The M. pneumoniae WC model will be the most comprehensive, most systematically constructed, and most extensible WC model to date. The model will represent all of the major cellular functions of M. pneumoniae, including the function each characterized gene. The model will be based primarily on M. pneumoniae genomic data. The model will be used to drive the development of WC modeling methods, as well as to help design a reliable, energy efficient, fast-growing chassis for future bioengineering.
Homo sapiens (H1-hESC)
The H1 human embryonic stem cell (hESC) model is the first step toward WC models of human cells. The model will represent the core cellular functions of all human cells including their metabolism, DNA replication, transcription, translation, protein complexation, RNA and protein degradation, and division. The model focuses on H1-hESCs because ESCs behave as individual cells, because ESC lines are karyotypically normal, because ESCs grow quickly, and because H1-hESC has been extensively characterized.

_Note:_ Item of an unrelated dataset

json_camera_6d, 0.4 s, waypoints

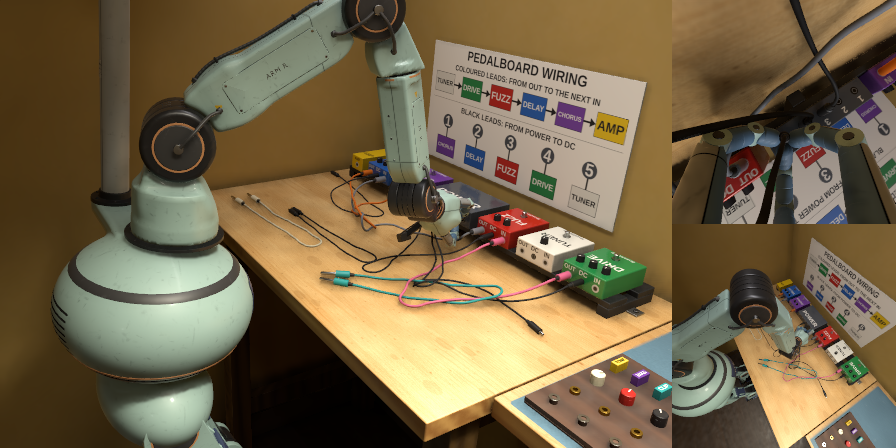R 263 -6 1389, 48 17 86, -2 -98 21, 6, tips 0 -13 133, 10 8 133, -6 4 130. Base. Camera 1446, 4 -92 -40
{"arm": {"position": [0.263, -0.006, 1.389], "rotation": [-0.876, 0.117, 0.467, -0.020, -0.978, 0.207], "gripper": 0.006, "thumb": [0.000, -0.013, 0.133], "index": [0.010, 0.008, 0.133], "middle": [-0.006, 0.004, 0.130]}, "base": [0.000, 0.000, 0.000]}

In addition to demonstrating the feasibility of human WC models and driving the development of WC modeling tools, the model will be used to gain insights into how stem cells maintain pluripotency.
Homo sapiens cancer signaling (MCF10A)
A mechanistic ordinary differential equation model describing the interactions between commonly mutated pan-cancer signaling pathways—receptor tyrosine kinases, Ras/RAF/ERK, PI3K/AKT, mTOR, cell cycle, DNA damage, and apoptosis.
Availability: Bouhaddou M et al. A mechanistic pan-cancer pathway model informed by multi-omics data interprets stochastic cell fate responses to drugs and mitogens. PLoS Comput Biol 26, e1005985 (2018).